The rules is just the single physical optimization:
Adaptive Query Stage Physical Preparation Rules¶
queryStagePreparationRules: Seq[Rule[SparkPlan]]
AdaptiveSparkPlanExec creates a collection of physical preparation rules (Rule[SparkPlan]s) when created (in the order):
- RemoveRedundantProjects
- EnsureRequirements (based on the requiredDistribution)
- AdjustShuffleExchangePosition
- ValidateSparkPlan
- ReplaceHashWithSortAgg
- RemoveRedundantSorts
- DisableUnnecessaryBucketedScan
- OptimizeSkewedJoin (with the EnsureRequirements)
- queryStagePrepRules
queryStagePreparationRules is used for the initial plan and reOptimize.
Distribution Requirement¶
requiredDistribution: Option[Distribution]

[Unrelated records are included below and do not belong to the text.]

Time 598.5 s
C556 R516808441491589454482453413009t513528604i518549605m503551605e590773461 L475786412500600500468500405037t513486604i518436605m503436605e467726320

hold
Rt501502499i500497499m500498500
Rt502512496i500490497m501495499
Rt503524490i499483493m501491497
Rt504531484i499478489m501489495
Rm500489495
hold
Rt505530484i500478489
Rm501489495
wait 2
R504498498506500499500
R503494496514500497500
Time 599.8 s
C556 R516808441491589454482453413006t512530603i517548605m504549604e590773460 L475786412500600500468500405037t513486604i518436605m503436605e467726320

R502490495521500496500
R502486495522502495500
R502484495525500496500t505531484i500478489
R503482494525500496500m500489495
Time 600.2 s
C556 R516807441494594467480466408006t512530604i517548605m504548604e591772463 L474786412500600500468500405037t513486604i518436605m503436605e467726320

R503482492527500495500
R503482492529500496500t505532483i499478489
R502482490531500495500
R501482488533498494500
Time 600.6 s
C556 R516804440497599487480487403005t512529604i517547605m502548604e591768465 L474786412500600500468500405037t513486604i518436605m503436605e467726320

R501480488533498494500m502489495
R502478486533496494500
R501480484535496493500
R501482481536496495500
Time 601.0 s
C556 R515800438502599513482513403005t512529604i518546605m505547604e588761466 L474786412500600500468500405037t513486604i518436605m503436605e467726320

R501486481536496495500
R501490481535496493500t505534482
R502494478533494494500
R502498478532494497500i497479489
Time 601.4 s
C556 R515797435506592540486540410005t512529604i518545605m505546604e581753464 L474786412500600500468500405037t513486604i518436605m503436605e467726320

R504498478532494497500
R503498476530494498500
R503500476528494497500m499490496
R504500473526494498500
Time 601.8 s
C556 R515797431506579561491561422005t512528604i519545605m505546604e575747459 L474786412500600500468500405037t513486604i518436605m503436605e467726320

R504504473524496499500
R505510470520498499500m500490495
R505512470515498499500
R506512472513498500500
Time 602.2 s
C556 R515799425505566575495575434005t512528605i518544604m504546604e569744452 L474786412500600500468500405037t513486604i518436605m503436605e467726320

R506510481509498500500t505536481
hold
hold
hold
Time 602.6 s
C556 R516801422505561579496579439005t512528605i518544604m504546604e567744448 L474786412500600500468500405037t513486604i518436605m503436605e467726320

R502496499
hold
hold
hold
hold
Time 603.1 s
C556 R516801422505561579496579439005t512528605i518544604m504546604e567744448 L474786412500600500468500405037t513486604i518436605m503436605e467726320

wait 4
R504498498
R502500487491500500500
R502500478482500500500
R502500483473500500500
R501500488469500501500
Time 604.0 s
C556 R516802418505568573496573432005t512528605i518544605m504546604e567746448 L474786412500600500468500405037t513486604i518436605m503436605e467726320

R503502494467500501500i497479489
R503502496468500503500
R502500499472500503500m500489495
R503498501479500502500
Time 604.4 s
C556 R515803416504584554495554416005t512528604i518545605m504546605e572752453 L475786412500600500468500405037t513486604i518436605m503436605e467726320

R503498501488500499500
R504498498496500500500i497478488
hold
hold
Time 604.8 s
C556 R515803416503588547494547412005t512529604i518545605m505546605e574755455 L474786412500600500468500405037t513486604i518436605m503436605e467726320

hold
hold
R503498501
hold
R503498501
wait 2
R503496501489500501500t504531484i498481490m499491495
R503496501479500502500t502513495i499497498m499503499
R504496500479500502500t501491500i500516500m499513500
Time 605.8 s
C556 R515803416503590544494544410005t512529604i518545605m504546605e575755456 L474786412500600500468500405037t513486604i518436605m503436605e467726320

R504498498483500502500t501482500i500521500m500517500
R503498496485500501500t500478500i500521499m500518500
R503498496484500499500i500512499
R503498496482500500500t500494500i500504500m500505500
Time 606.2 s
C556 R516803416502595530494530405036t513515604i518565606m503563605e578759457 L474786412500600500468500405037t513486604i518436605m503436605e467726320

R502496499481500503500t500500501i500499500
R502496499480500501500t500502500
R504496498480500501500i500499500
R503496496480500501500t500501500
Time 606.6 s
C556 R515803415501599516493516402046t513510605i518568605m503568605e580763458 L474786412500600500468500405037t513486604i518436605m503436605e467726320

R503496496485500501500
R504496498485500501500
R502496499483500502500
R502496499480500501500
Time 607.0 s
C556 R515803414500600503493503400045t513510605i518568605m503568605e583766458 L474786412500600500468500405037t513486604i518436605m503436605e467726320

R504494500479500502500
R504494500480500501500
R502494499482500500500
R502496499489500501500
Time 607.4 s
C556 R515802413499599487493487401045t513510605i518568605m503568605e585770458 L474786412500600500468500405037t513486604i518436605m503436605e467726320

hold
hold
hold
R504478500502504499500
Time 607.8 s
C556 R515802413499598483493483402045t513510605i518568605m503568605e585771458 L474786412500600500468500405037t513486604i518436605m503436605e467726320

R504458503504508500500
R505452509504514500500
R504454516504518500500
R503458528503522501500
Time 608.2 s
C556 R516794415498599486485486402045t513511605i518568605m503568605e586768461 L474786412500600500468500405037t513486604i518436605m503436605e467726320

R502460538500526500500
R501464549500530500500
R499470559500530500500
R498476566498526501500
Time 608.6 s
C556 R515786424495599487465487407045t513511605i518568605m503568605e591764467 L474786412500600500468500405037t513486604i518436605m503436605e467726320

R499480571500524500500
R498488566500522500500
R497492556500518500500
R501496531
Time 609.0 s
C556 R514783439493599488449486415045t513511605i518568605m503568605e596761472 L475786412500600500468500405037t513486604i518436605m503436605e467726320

AdaptiveSparkPlanExec creates requiredDistribution value when created:
UnspecifiedDistributionfor a subquery (as a subquery output does not need a specific output partitioning)- AQEUtils.getRequiredDistribution for the inputPlan otherwise
requiredDistribution is used for the following:
- queryStagePreparationRules (to create EnsureRequirements physical optimization)
- optimizeQueryStage
Adaptive Query Stage Physical Optimizations¶
queryStageOptimizerRules: Seq[Rule[SparkPlan]]
AdaptiveSparkPlanExec creates a collection of physical optimization rules (Rule[SparkPlan]s) when created (in the order):
- PlanAdaptiveDynamicPruningFilters
- ReuseAdaptiveSubquery
- OptimizeSkewInRebalancePartitions
- CoalesceShufflePartitions
- OptimizeShuffleWithLocalRead
queryStageOptimizerRules is used to optimizeQueryStage.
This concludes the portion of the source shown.